Danone is not the only company expanding its yogurt offerings into more trendy niches. Greek yogurt giant Chobani recently paired its low-fat Greek yogurt with nut butters, introduced a non-dairy version and rolled out oat-based products. In recent years, General Mills' struggling Yoplait brand has introduced a French-style variety in glass jars called Oui by Yoplait and YQ by Yoplait, made with ultra-filtered milk and less sugar. Last summer, the cereal giant announced plans to work with GoodBelly to distribute a line of lactose-free yogurts and a single probiotic-infused cereal.
The yogurt industry as a whole knows it needs to keep innovating, especially when once hot categories such as traditional and Greek have struggled. Sales have fallen nearly $384 million in traditional yogurt since November 2015 to about $3 billion annually, according to data provided by Nielsen. Greek has faced even sharper declines of about $460 million to almost $3.2 billion.
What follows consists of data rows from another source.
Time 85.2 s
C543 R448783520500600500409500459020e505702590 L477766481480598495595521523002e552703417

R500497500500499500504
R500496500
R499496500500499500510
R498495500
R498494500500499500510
The bright spots in yogurt are Icelandic and non-dairy varieties, which each posted a compound annual growth rate of about 45% during the last four years. But despite their strong growth, Nielsen said Icelandic only commands 2.4% of total yogurt sales while plant-based varieties control 2.9%, making it difficult for them to offset the declines in other areas.
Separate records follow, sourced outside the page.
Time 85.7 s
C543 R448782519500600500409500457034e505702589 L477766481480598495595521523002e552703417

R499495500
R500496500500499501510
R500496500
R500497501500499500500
Ioannis Pontikis, a Morningstar analyst, said in an email to Food Dive that intensifying competition in yogurt overall has led to a downward push in pricing as companies seek to gain an advantage. As a result, companies such as Danone are focusing their efforts in kids yogurt, probiotic and plant-based, which are still growing.
"We expect Danone to sharpen its focus on those more trendy segments going forward, with a strategy of introducing and distributing more of the most successful yogurt products/innovations nationwide," Pontikis said.
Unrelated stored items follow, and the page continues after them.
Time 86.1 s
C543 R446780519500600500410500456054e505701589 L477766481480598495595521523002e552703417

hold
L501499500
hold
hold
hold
Silveira told Food Dive that despite some struggles in recent years for the category, the yogurt segment remains vibrant as innovation helps attracts consumers to the popular dairy and plant-based product. IRI data provided by Danone showed that in the last 13 weeks ending Dec. 29, sales in the yogurt category grew 0.9% while Danone's jumped 1.5%.
"The key thing is that the ones that are going to win are the ones that will be true to the yogurt need, which is it needs to be healthy, it needs to be tasty," Silveira said. "We cannot compromise on taste. Consumers, they will not repeat if you go in those growth spaces ... (and if) we fail to deliver taste. I think this will be the key element that is going to (determine) who's going to win and who's going to lose in this game."